Radio nerditry: looks like another good weekend (at least in the mid-Atlantic region) kicking off for the shortwave pirates. Radio Mix International with a booming signal here on 6950 kHz USB.

The shortwave pirates are an odd and enduring phenomenon that predates social media and the Internet. They operate intermittent, illegal broadcast stations with potentially wide reach (regional to global), but on frequency bands that most people aren’t equipped to receive. The authorities (in the US, lately) largely ignore them.

The urge to scream into the void is a strong one.

Most of the shortwave pirates on the air these days focus on fairly pedestrian, conventional music programming, but every now and then you find something truly weird and original.
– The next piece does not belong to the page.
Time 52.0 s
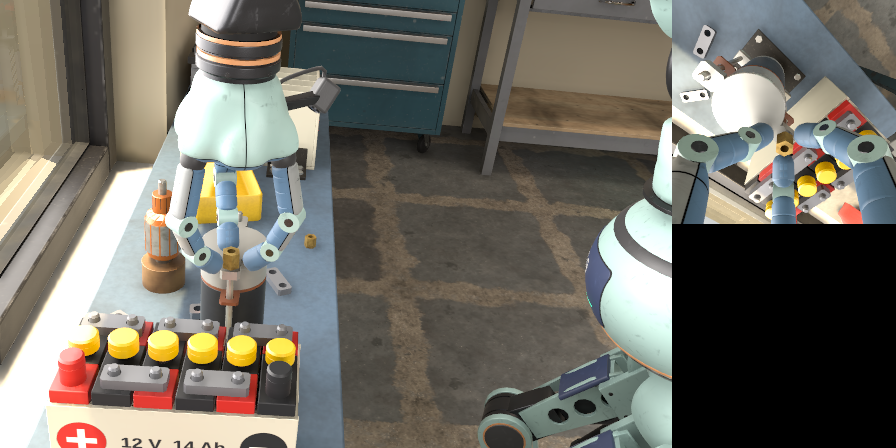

That’s what I look for.
@mattblaze - I have a very fond memory of finding Over the Edge (live improv by Negativland) on KPFA’s Central Valley repeater in 1992 at 3am when my ‘72 Valliant gave up the ghost 30 mi North of Coalinga. Something to keep me entertained until assistance came.

@mattblaze Oh god yes. I still play around with the Zenith Trans Oceanic that my dad bout in the early 70's. We lived in the then Yugoslavia from 1976 and 1980 and listened to the BBC, Voice of America and what I know understand to have been a number station.

There also was this one station that I cannot remember the freq. but it basically had a pulse tone then would break into this monotone "at the tone coordinated universal time is....." BEEEP!!!! then the regular pulsed tone would continue

@cvvhrn that would be either NIST’s (formerly NBS’s) WWV on 2.5, 5, 10, 15 and 20 MHz, or Industry Canada’s CHU, on 3.330 and 7.850 MHz.
@cvvhrn I also have a Transoceanic Royal 7000. Beast of a “portable radio” at > 15lbs without batteries! Fun fact: it was the prop radio on which Jennings received their numbers broadcasts from Moscow Center in season one of The Americans.
@mattblaze Thanks for the nerditry! It helped inspire me to get a ham license this week (skipped into general)! Next step, equipment.